There’s hope that at the same time, this new connection might also help alleviate some of the crowding at Sam’s Point, as its parking lot is one-tenth the size of Minnewaska’s. “They’ve created a reservation system for Sam’s Point parking – which is helpful, and this won’t change that – but it might entice people to start at Minnewaska and make their way to Sam’s Point from that direction.”

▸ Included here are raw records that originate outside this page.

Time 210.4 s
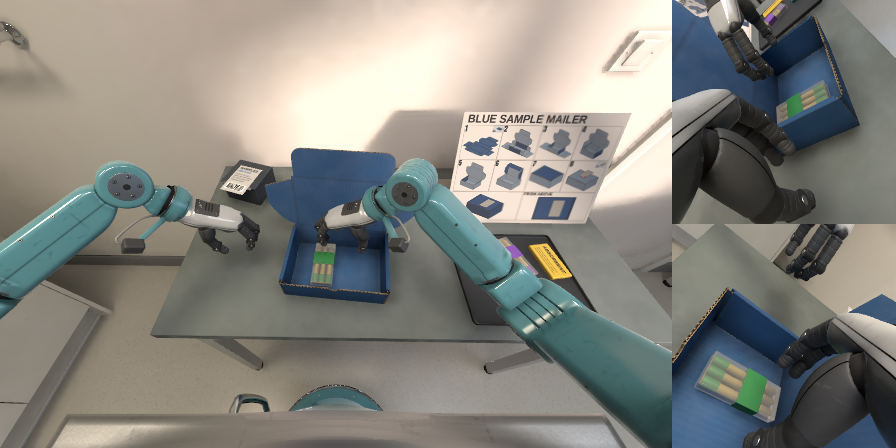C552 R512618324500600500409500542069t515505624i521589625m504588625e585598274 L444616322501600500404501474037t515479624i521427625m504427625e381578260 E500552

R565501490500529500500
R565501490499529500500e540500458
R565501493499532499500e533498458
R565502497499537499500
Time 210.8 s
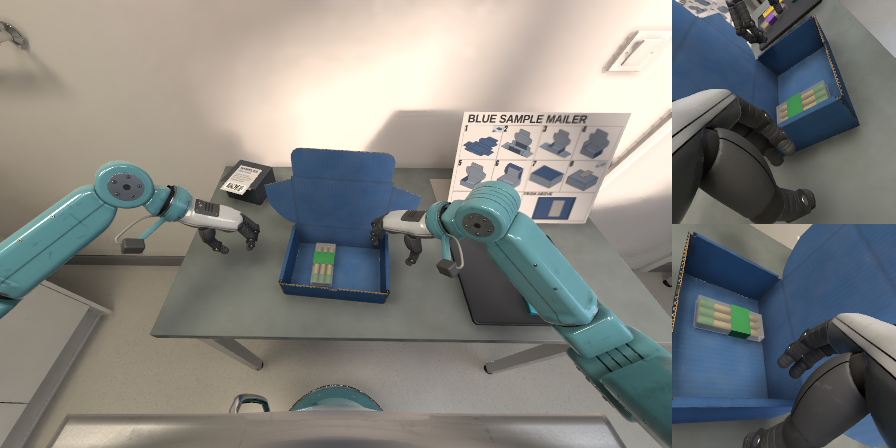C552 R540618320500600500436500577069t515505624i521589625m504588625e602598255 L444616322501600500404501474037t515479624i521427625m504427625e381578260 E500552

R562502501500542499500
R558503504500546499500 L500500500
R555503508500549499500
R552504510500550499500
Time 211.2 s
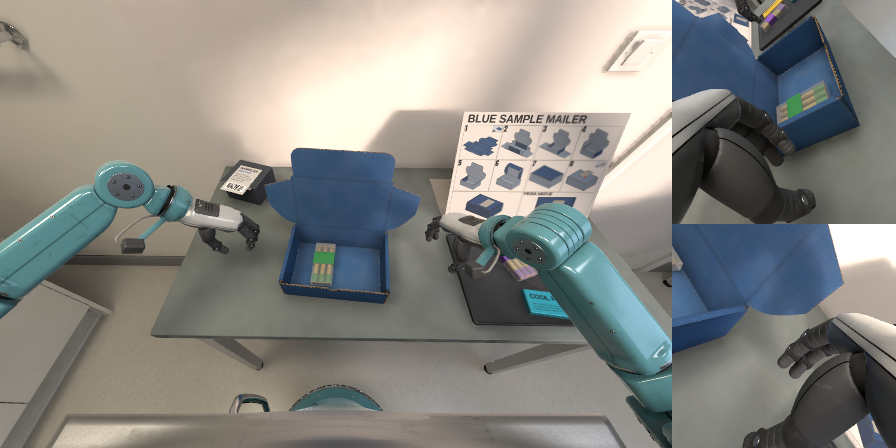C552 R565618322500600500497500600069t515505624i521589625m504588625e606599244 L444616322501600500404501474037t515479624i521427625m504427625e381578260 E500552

Led by people like senior vice president Bob Anderberg, OSI has helped almost to double the size of the Minnewaska State Park Preserve, and has worked just as diligently to enhance, repair and restore the antique carriageways. Karis said that he would be remiss if he didn’t thank Erik Kulleseid, now the commissioner of New York State Office of Parks, Recreation and Historical Preservation. “Erik used to be the vice president of OSI before he became the Parks commissioner,” said Karis. “He’s been a huge supporter, and like us, Minnewaska State Park holds a special place in his heart.”
Next up: OSI, a not-for-profit land preservation organization with strong roots in the Hudson Valley, plans to turn the 1.8 miles of trail around the southern side of Lake Awosting into a wide carriage road. “That’s scheduled for 2024,” Karis said. Currently, one portion of the lake perimeter has a carriageway while the rest of it remains as a relatively roomy and somewhat rustic trail with spectacular views of the sky lake and Castle Point.
Minnewaska State Park Preserve status update
According to Erik Humphries, veteran superintendent of the Minnewaska State Park Preserve, despite the humidity and on-and-off rainy weather this summer, attendance experienced an uptick. “Attendance was up slightly, even with the wet weather we experienced,” he said. This year the park added paddleboarding to its list of uses at Lake Minnewaska as a pilot program to be “evaluated for any improvement” that might be made for next summer.
When asked how the landscape was healing from the August 22 fires sparked by a lightning strike, resulted in several hundreds of acres being burned, Humphries said, “The areas of the fire are rebounding, as the landscape is a fire-dependent ecosystem,” meaning that many of the trees, like pitch pine, and other flora require fire to reseed and regenerate. “We do have monitoring plots in the fire zone from last year, and preliminary data show good pitch-pine regeneration from seed.”
Because the area of the fire was in a remote and difficult-to-access section of the park, firefighters created extensive bulldozer damage in an effort to put out the blaze and to create a breakline to contain the fire. The Mine Hole Trail, which begins in the Town of Wawarsing and climbs steeply towards High Point Carriageway, has since been closed to the public. According to Humphries, the bulldozing created a need for stabilization work that is being done by the park with the support of the New York/New Jersey Trail Conference, volunteers and stewards of the land. He said that he anticipates it to be reopened this fall.